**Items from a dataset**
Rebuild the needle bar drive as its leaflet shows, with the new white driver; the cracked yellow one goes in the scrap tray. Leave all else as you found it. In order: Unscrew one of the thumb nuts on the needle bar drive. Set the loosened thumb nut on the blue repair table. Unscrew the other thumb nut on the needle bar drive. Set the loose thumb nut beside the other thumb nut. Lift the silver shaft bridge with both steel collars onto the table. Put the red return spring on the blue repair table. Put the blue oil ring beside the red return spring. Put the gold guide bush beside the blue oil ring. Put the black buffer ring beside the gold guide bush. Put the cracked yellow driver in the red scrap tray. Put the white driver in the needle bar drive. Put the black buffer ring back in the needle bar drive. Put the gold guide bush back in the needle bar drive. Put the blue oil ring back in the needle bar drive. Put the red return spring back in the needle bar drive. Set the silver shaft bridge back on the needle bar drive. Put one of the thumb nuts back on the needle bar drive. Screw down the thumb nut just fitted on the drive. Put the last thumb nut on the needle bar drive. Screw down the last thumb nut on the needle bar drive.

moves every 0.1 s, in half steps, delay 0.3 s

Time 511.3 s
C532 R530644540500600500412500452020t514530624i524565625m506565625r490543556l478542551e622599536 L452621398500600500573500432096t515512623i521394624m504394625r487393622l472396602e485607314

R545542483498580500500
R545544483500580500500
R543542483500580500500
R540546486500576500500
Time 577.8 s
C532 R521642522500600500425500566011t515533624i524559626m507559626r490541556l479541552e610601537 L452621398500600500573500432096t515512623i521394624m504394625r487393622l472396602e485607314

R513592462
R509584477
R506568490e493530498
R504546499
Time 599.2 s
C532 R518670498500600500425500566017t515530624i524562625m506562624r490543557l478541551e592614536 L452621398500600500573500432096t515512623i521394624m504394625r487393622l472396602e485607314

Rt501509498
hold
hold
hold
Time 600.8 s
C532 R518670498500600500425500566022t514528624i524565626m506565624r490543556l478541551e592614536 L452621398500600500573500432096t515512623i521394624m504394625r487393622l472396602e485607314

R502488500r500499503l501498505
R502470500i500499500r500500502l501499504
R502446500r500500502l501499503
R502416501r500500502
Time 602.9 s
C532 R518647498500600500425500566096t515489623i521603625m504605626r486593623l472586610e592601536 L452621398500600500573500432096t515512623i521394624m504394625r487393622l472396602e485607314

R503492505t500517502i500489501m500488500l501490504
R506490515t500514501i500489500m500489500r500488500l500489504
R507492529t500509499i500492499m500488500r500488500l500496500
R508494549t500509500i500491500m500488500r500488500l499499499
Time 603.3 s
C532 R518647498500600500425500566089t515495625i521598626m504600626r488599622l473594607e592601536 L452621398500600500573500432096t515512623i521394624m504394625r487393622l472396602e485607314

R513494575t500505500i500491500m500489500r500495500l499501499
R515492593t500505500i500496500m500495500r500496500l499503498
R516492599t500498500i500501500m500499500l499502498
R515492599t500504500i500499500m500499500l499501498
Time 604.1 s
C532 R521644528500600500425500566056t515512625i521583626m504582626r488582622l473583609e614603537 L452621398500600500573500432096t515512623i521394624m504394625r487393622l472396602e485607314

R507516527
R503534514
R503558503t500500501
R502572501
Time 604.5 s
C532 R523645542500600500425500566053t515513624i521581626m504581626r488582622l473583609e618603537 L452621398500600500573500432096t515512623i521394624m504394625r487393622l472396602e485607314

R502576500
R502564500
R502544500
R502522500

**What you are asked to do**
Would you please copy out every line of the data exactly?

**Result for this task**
Rebuild the needle bar drive as its leaflet shows, with the new white driver; the cracked yellow one goes in the scrap tray. Leave all else as you found it. In order: Unscrew one of the thumb nuts on the needle bar drive. Set the loosened thumb nut on the blue repair table. Unscrew the other thumb nut on the needle bar drive. Set the loose thumb nut beside the other thumb nut. Lift the silver shaft bridge with both steel collars onto the table. Put the red return spring on the blue repair table. Put the blue oil ring beside the red return spring. Put the gold guide bush beside the blue oil ring. Put the black buffer ring beside the gold guide bush. Put the cracked yellow driver in the red scrap tray. Put the white driver in the needle bar drive. Put the black buffer ring back in the needle bar drive. Put the gold guide bush back in the needle bar drive. Put the blue oil ring back in the needle bar drive. Put the red return spring back in the needle bar drive. Set the silver shaft bridge back on the needle bar drive. Put one of the thumb nuts back on the needle bar drive. Screw down the thumb nut just fitted on the drive. Put the last thumb nut on the needle bar drive. Screw down the last thumb nut on the needle bar drive.

moves every 0.1 s, in half steps, delay 0.3 s

Time 511.3 s
C532 R530644540500600500412500452020t514530624i524565625m506565625r490543556l478542551e622599536 L452621398500600500573500432096t515512623i521394624m504394625r487393622l472396602e485607314

R545542483498580500500
R545544483500580500500
R543542483500580500500
R540546486500576500500
Time 577.8 s
C532 R521642522500600500425500566011t515533624i524559626m507559626r490541556l479541552e610601537 L452621398500600500573500432096t515512623i521394624m504394625r487393622l472396602e485607314

R513592462
R509584477
R506568490e493530498
R504546499
Time 599.2 s
C532 R518670498500600500425500566017t515530624i524562625m506562624r490543557l478541551e592614536 L452621398500600500573500432096t515512623i521394624m504394625r487393622l472396602e485607314

Rt501509498
hold
hold
hold
Time 600.8 s
C532 R518670498500600500425500566022t514528624i524565626m506565624r490543556l478541551e592614536 L452621398500600500573500432096t515512623i521394624m504394625r487393622l472396602e485607314

R502488500r500499503l501498505
R502470500i500499500r500500502l501499504
R502446500r500500502l501499503
R502416501r500500502
Time 602.9 s
C532 R518647498500600500425500566096t515489623i521603625m504605626r486593623l472586610e592601536 L452621398500600500573500432096t515512623i521394624m504394625r487393622l472396602e485607314

R503492505t500517502i500489501m500488500l501490504
R506490515t500514501i500489500m500489500r500488500l500489504
R507492529t500509499i500492499m500488500r500488500l500496500
R508494549t500509500i500491500m500488500r500488500l499499499
Time 603.3 s
C532 R518647498500600500425500566089t515495625i521598626m504600626r488599622l473594607e592601536 L452621398500600500573500432096t515512623i521394624m504394625r487393622l472396602e485607314

R513494575t500505500i500491500m500489500r500495500l499501499
R515492593t500505500i500496500m500495500r500496500l499503498
R516492599t500498500i500501500m500499500l499502498
R515492599t500504500i500499500m500499500l499501498
Time 604.1 s
C532 R521644528500600500425500566056t515512625i521583626m504582626r488582622l473583609e614603537 L452621398500600500573500432096t515512623i521394624m504394625r487393622l472396602e485607314

R507516527
R503534514
R503558503t500500501
R502572501
Time 604.5 s
C532 R523645542500600500425500566053t515513624i521581626m504581626r488582622l473583609e618603537 L452621398500600500573500432096t515512623i521394624m504394625r487393622l472396602e485607314

R502576500
R502564500
R502544500
R502522500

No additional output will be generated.